One Woman’s Powerful Take On Male Violence, From Her Experience Face Painting Children

male violence
Many boys grow up believing that showing vulnerability and appreciating beauty is unmanly (Pexels)

It’s a known fact that many of the problems society faces today stem from our childhood experiences – the attitudes entrenched in us by our parents and those we learn from at an easily impressionable age while searching for our sense of self.

Following news of the horrendous violence occurring at a racist neo-Nazi rally in Charlottesville, Virginia, one woman decided to share her thoughts on the roots of male anger and brutality, drawing on the toxic gender stereotypes that are forced upon girls and boys from birth.

Her story of what happened when a four-year-old boy asked her to paint a blue butterfly on his face at a picnic is being widely shared on social media, with just reason. It is hard but so important to read and share in a bid to somehow, some day change how we live together for the better.

By @boguspress, as posted on Twitter:

“Hey everyone, I’m a clown and I just got back from facepainting at a picnic and here’s my take on male violence in America:

“It starts young and it’s more than just letting boys play with guns. It’s how we shame them for feeling anything that isn’t anger.

“A four-year-old boy asked me to paint a blue butterfly on his face. Then his mom told me, ‘No, he doesn’t want that’.

“‘Butterflies are beautiful, he said that’s what he wants, shouldn’t I paint what he wants?’

“‘No give him something for boys.’

“She turns to dad, a big guy in a jersey and says accusingly, ‘Do you want your son to have a butterfly on his face?’ He says, ‘No’.

“Which, cool, let’s bring your husbands masculinity into it too. Because your four-year-old kid needs to know that his father would be ashamed too.

“I really tried you guys, but this woman was so scared of her son wanting a butterfly she made me paint a skull and crossbones on his cheek.

“When I finished the skull I said to kiddo, ‘You want a little blue butterfly too?’ He nods. Mom interrupts me, ‘You didn’t ask me.’

“I say in my kindest fuck you voice, ‘Oh I’m sorry, I thought this was for him.’

“‘I’m his mother. You need to ask me,’ she says.

“‘Sorry,’ I say and wave goodbye to the kid and I am. I’m sorry that he is not allowed to love something as miraculous and beautiful as a butterfly.

“I’m sorry that he was shamed for wanting to share in the joy that is the miracle and wonder of nature.

“I see this all the time and I really feel for these boys, because the girls don’t get it as bad.

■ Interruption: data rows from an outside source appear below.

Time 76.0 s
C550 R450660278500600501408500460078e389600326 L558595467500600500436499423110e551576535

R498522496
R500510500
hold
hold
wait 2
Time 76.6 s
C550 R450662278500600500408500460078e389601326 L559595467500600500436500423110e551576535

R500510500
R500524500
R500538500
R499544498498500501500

Being a tomboy is slightly more normalized.

“When girls want skulls or sharks the parents shrug and laugh like ‘Haha she’s a kooky kid!’ Because maleness and masculinity isn’t a sin.

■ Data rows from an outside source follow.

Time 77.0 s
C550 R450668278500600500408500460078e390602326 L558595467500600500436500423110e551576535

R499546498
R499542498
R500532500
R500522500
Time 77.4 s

“But when a boy wants to enjoy something for its beauty, they are told it’s not for them. Not in this house. Not in this family.

“We are teaching them that anger and violence are the only things they are allowed to experience. That to value beauty and elegance is shameful.

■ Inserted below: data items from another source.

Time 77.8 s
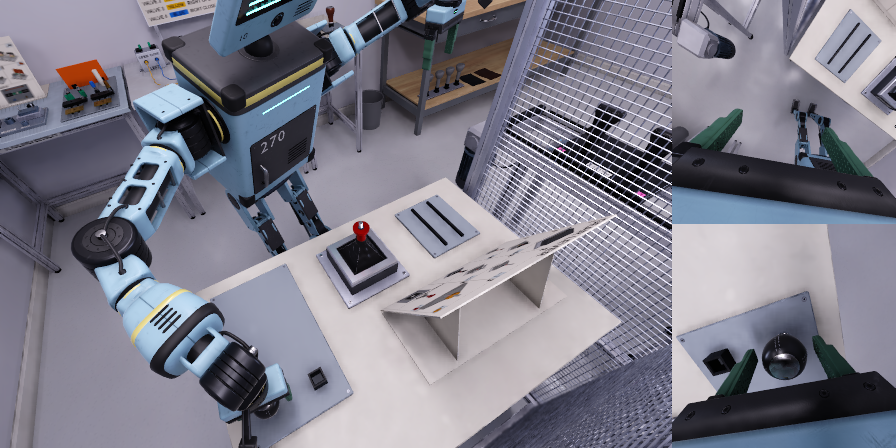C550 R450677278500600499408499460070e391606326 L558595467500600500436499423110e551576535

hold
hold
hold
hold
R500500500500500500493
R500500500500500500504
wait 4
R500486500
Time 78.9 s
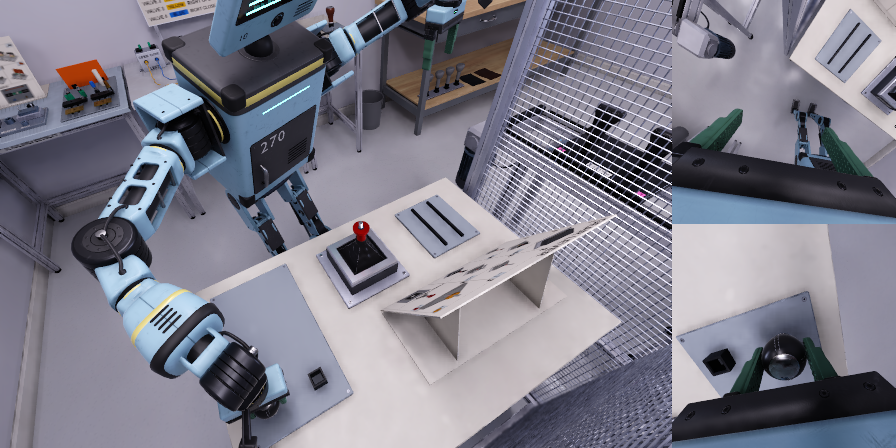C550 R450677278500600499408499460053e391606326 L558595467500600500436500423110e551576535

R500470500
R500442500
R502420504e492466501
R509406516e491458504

“I know that it was just facepaint but that’s sort of my point. Why in the hell are these parents shaming their boys over facepaint.

“Honestly don’t even get me started on the balloons.

“So the next time you are incredulous about how the government could shut down our national parks, or build the pipeline, or nuke the planet, think about what this four year old boy asked for, and what he got…☠️.

“The idea of maleness in the US is so entrenched in control and oppression that people need to incite violence in order to assert it.

“Let me be clear: I feel bad for the kids who grew up this way. But the men they became are not blameless. Blame them.

“But also: talk to them before it’s too late. Talk to men. Tell them its okay to feel. That is all.”